В самый разгар ночи Катя вздрогнула, даже подпрыгнула под одеялом, точно от пинка, который кто-то ей дал снизу, из-под кровати. И резко, будто и не спала, спрыгнула на пол.

Кате приснилось, что почерк, которым было, как выразился дедушка, «накорябано» очередное письмо без подписи, ей знаком. Даже очень знаком… Что она видела эти округлые, по-ученически педантично выведенные буквы. Видела, видела!… Полминуты поразмышляв, она бросилась к ящику, в котором невесть для чего сберегала рукописи статей, очерков и заметок, публиковавшихся в школьном журнале. Зажгла настольную лампу — и стала с отчаянной нетерпеливостью перебирать, рыться, отбрасывать. И нашла! Это была статья о том, как неразрывные узы братства и законы верности помогли «кучке» людей стать «могучей».

— Что ты там… Катя? — услышала она из смежной комнаты дедушкин хрип, напоминавший хрип льва, раненного смертельно. — Я что-то устал… Помоги мне. Вызови Васю.

— Зачем, дедушка?

Катя босиком, со статьей в руке подскочила к нему.
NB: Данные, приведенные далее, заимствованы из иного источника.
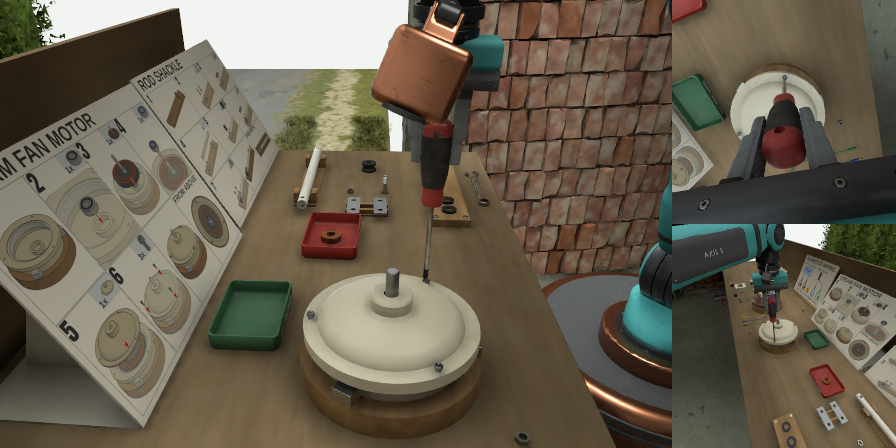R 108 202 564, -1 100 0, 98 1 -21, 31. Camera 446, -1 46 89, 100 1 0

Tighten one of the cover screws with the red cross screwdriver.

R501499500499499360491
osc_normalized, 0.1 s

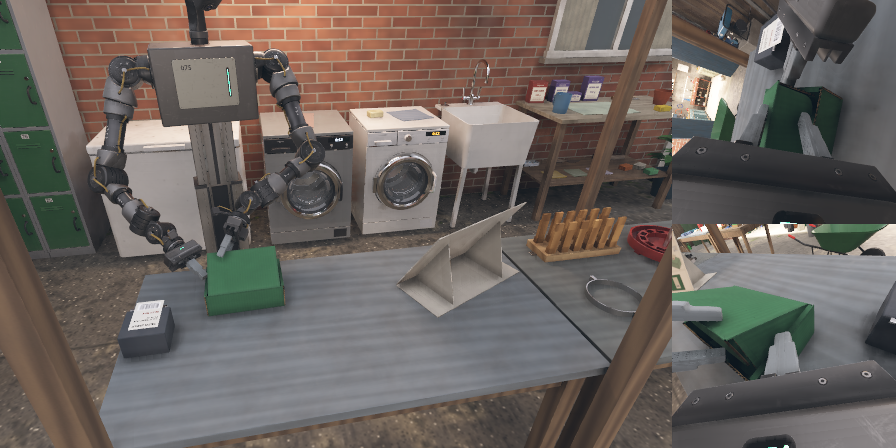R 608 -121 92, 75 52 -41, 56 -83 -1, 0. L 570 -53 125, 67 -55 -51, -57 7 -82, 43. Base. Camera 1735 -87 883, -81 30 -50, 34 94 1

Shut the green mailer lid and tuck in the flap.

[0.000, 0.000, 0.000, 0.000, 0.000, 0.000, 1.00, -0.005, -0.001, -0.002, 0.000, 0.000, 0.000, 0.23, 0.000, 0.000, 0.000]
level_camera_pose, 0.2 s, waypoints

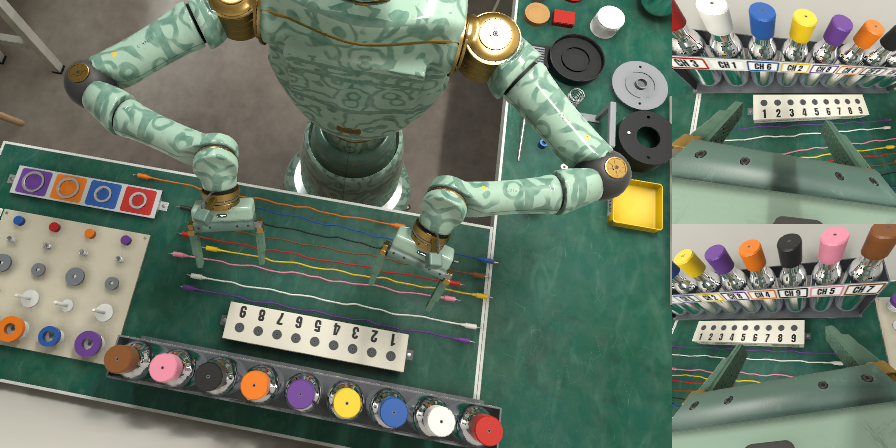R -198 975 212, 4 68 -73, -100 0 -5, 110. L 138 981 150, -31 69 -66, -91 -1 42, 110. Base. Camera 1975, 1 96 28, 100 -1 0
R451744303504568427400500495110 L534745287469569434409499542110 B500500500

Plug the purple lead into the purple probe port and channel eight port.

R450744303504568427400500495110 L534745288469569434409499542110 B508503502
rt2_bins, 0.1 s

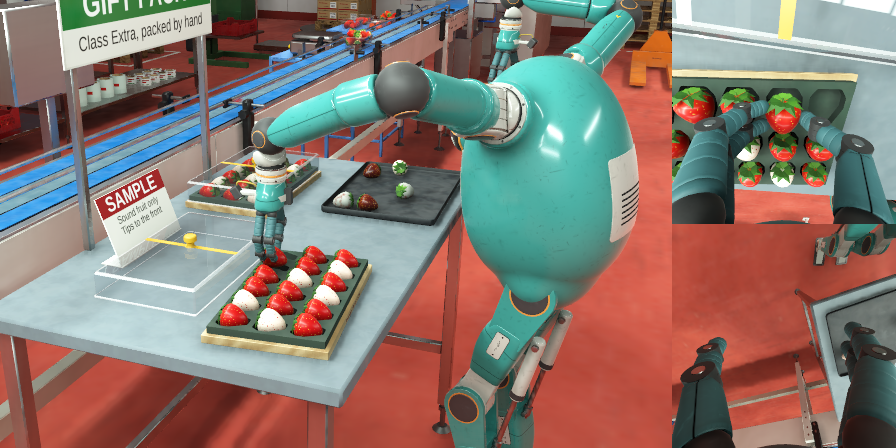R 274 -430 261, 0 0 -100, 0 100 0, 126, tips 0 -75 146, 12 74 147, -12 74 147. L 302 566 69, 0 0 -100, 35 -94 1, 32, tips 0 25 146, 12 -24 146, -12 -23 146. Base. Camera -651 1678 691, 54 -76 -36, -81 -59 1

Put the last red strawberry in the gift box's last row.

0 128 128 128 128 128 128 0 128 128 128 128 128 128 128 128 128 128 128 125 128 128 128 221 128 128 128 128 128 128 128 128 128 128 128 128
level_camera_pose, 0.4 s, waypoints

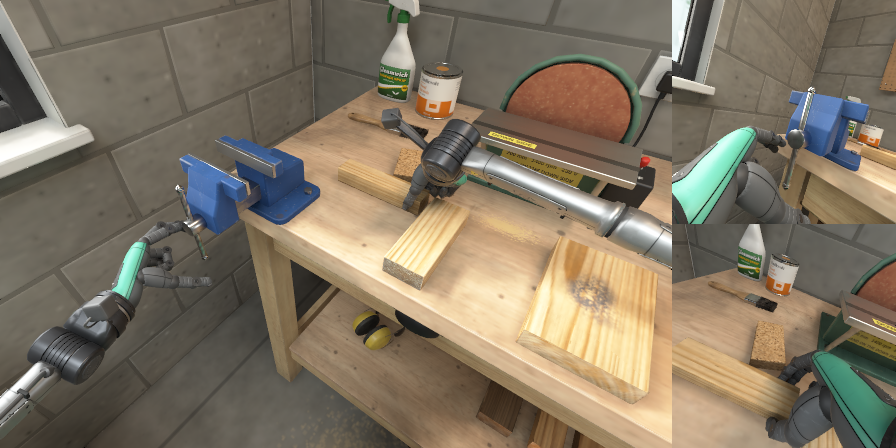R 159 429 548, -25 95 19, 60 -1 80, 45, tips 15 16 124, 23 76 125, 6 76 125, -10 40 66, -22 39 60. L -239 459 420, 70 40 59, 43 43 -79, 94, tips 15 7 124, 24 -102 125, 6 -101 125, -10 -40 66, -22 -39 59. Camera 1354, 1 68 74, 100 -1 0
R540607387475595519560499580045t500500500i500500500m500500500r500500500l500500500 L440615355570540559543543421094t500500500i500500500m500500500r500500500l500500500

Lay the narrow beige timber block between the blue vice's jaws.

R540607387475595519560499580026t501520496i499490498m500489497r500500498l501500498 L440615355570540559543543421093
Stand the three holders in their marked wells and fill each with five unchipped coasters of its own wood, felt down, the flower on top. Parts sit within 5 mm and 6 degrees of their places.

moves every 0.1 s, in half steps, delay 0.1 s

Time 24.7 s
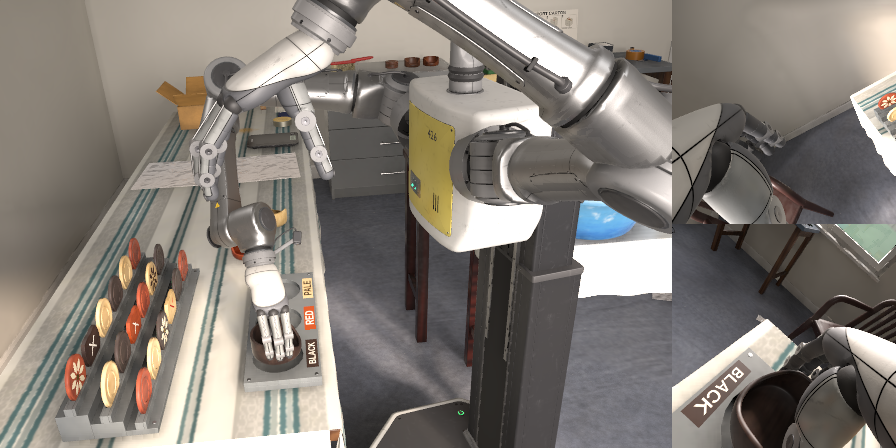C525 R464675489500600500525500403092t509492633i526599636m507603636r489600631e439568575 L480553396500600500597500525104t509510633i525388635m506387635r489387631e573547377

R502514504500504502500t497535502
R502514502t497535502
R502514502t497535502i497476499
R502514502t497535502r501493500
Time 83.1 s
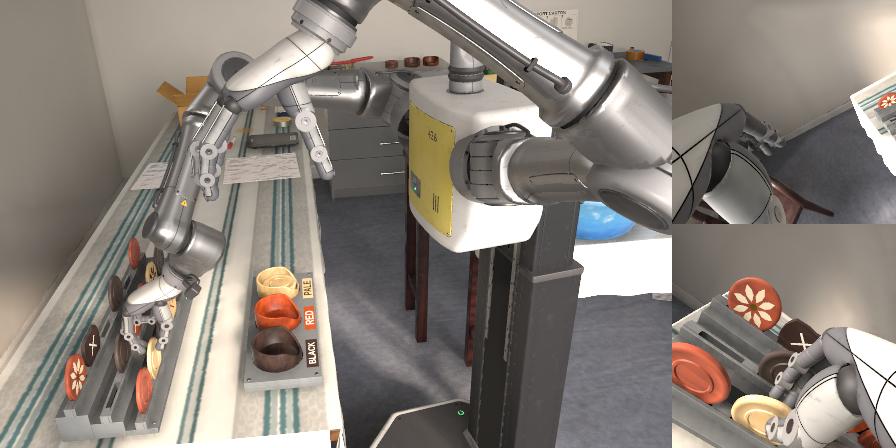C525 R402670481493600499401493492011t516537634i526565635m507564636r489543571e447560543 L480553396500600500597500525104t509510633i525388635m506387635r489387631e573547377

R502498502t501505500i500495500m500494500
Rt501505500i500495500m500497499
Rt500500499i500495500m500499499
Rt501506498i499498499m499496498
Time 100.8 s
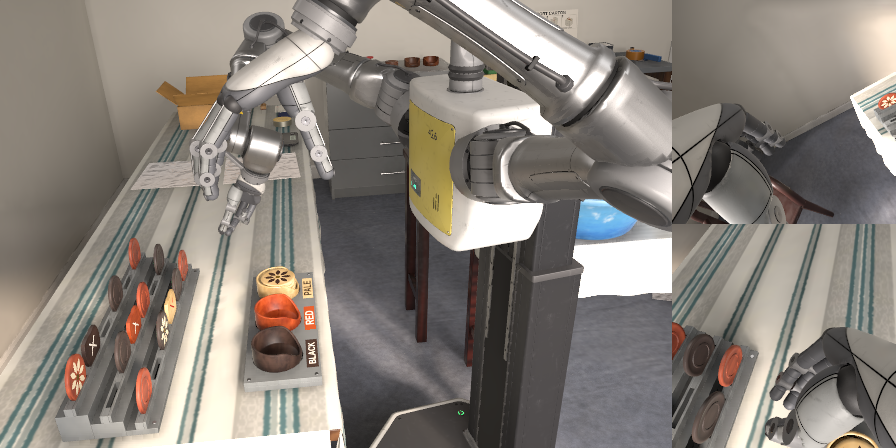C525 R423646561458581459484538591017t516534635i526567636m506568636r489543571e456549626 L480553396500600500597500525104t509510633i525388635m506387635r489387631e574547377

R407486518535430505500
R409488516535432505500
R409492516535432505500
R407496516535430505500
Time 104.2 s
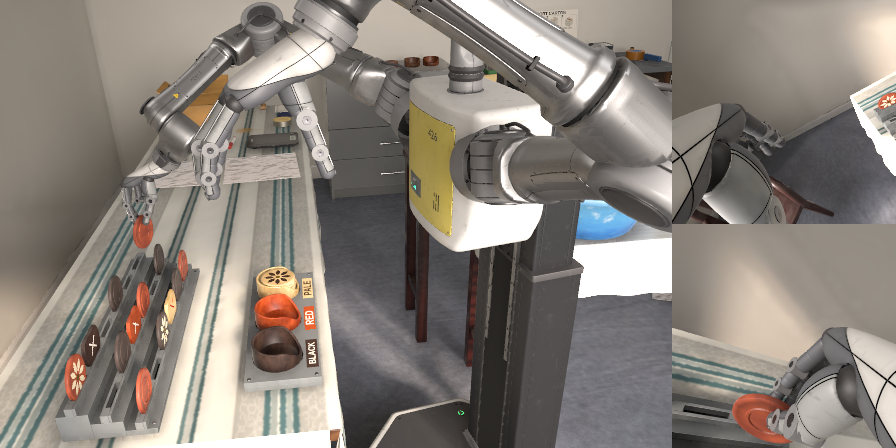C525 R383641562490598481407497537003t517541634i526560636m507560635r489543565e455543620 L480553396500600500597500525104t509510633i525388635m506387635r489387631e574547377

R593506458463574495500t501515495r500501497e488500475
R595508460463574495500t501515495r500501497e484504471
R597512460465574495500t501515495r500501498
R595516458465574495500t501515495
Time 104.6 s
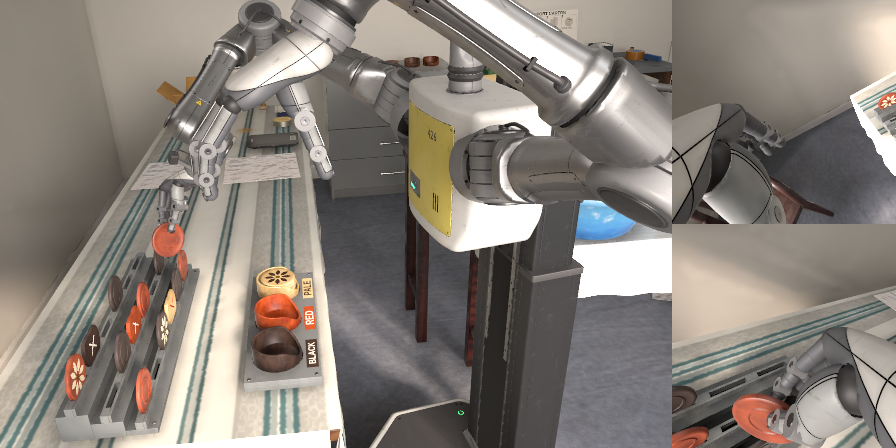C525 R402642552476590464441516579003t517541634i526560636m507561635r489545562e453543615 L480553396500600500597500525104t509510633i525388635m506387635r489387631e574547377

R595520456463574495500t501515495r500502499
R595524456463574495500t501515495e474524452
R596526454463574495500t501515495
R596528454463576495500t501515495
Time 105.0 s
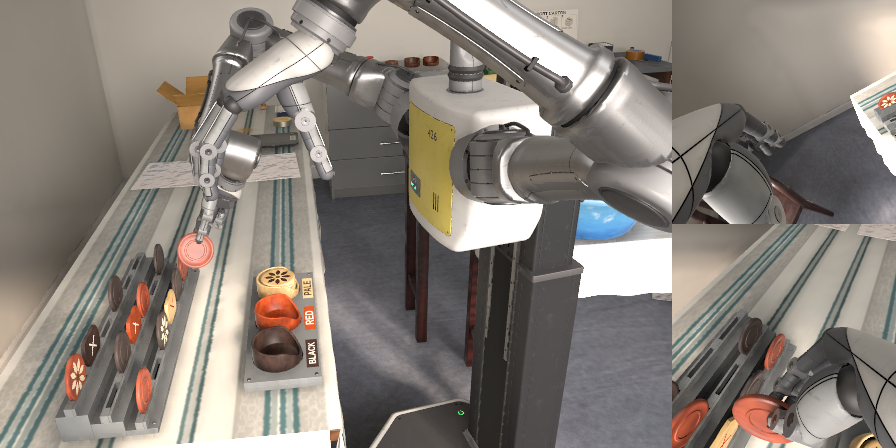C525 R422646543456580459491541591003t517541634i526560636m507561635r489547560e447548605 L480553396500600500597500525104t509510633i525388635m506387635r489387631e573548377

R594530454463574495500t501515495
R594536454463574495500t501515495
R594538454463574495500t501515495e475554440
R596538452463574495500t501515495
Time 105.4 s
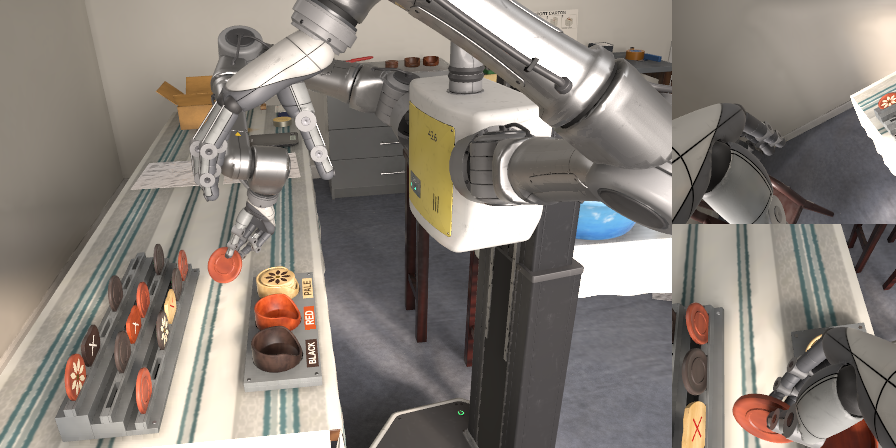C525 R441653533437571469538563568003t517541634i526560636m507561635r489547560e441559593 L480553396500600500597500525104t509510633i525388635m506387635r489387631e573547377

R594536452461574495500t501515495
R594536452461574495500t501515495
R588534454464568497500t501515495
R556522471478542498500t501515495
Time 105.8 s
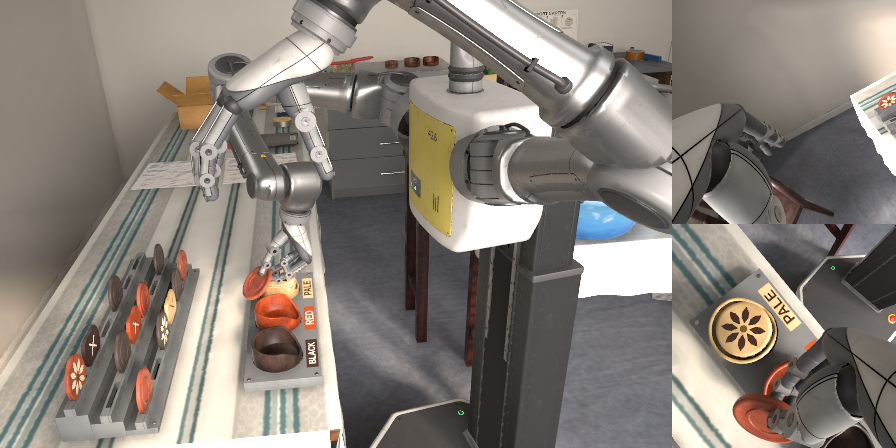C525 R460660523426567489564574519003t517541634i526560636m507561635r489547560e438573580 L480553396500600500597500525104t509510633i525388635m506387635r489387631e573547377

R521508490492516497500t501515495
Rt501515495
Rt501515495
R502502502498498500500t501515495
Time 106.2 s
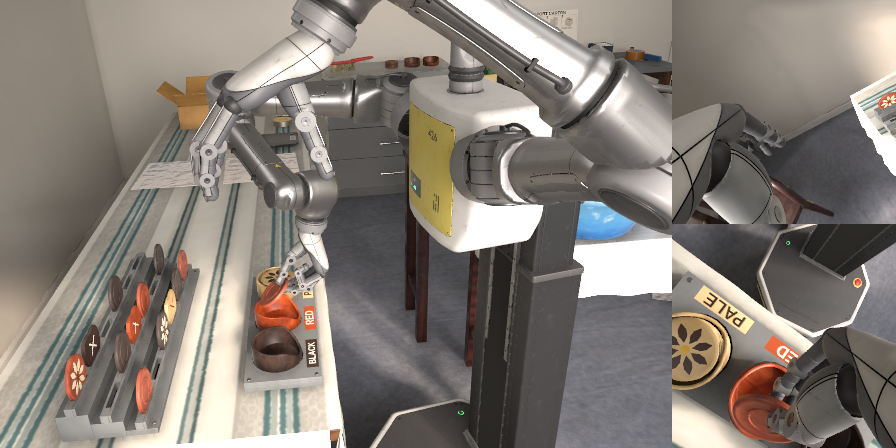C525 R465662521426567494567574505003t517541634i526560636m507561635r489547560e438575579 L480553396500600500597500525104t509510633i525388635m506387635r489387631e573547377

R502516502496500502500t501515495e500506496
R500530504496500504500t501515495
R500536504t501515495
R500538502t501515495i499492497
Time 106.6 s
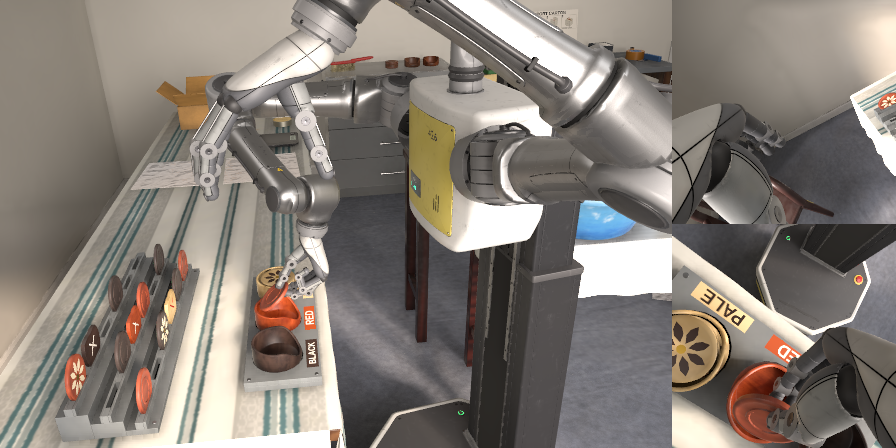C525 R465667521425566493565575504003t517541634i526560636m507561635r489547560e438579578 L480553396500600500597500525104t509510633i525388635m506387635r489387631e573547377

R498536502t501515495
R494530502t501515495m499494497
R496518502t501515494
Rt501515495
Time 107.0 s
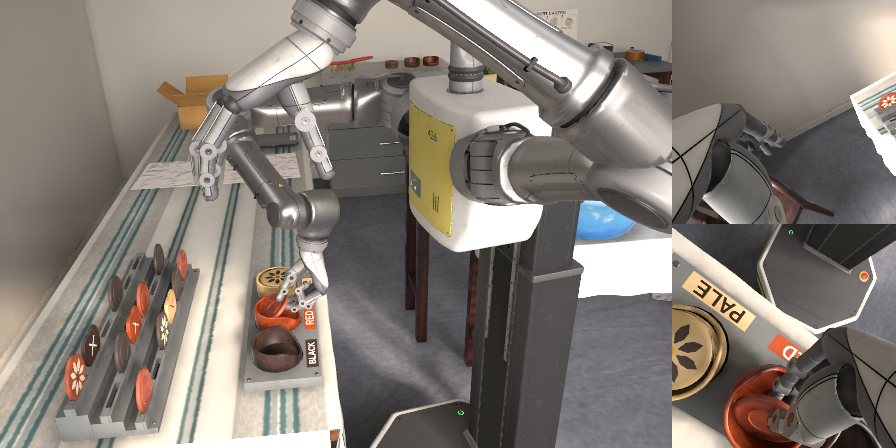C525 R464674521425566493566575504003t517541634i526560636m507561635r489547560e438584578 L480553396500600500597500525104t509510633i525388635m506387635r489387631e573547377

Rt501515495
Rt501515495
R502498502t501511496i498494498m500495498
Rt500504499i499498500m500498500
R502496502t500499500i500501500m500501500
— Я же сам написал заявление, что не могу принять должность ректора. По причине плохого здоровья… И что вообще мне пора отдохнуть. Так что не о себе беспокоюсь. И не о маме даже… Знаешь, что самое непереносимое?

— Что? — прошептала Катя.

— То, что и тебя тронули. Не пощадили! Этого пережить не могу.

«Переживи, дедушка! Я прошу тебя… Я очень прошу… Переживи! Мы с мамой не сможем без тебя. Переживи… Я тебя умоляю!» — шептала Катя возле белой двери реанимационной палаты. И обнимала Юлию Александровну за ее по-девичьи беззащитные плечи.

7

Соня поступила в высшее музыкальное училище. Возле него она и была поймана Катей.

Училище расположилось в добротно отреставрированном, вальяжном здании, которое, как значилось на гранитной доске, охранялось государством. Колонны, изображая руки богатырей, держали на себе верхнюю часть фасада, украшенную лепными фигурами в длинных одеяниях, с лирами и лютнями в руках. На столь благородном фоне Кате легко было задать Соне прямой вопрос:

— Это ты написала?

— Я…

— Про нашу семью?!

— Не про вашу… Совсем не про вашу! У папы болела рука — и он попросил меня… Продиктовал. Он объяснил, что от этого зависит, продолжатся традиции Алексея Алексеевича или умрут вместе с ним. Я слово в слово запомнила. Он так объяснил.

— А почему же не подписался?

— Когда напечатают на машинке, он подпишется. Но один! Не хочет тревожить твоего дедушку… Все знают, что дедушка был лучшим другом Алексея Алексеевича и что он больше всех дорожит тумановскими традициями. Но, щадя его сердце, папа просил не рассказывать ни ему, ни тебе… Мы и от мамы нашей все скрыли.